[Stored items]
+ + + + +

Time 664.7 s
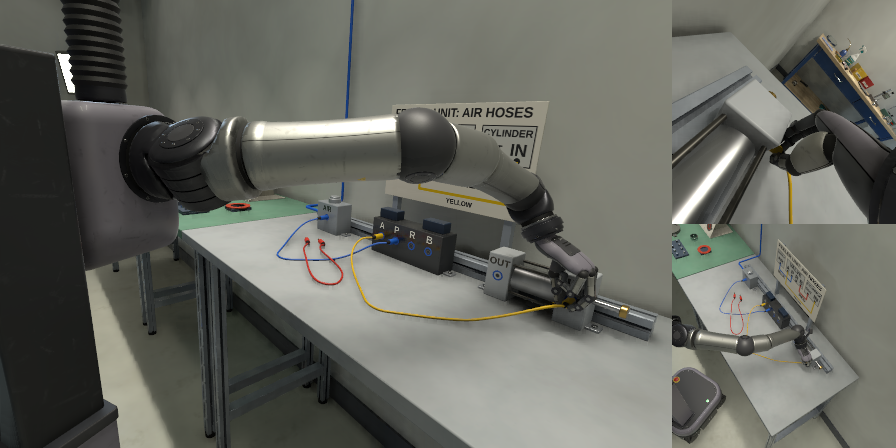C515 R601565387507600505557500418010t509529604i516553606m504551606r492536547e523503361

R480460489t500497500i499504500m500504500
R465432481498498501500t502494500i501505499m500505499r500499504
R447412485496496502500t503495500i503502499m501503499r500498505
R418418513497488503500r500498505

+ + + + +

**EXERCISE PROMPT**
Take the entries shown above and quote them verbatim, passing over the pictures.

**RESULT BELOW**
Time 664.7 s
C515 R601565387507600505557500418010t509529604i516553606m504551606r492536547e523503361

R480460489t500497500i499504500m500504500
R465432481498498501500t502494500i501505499m500505499r500499504
R447412485496496502500t503495500i503502499m501503499r500498505
R418418513497488503500r500498505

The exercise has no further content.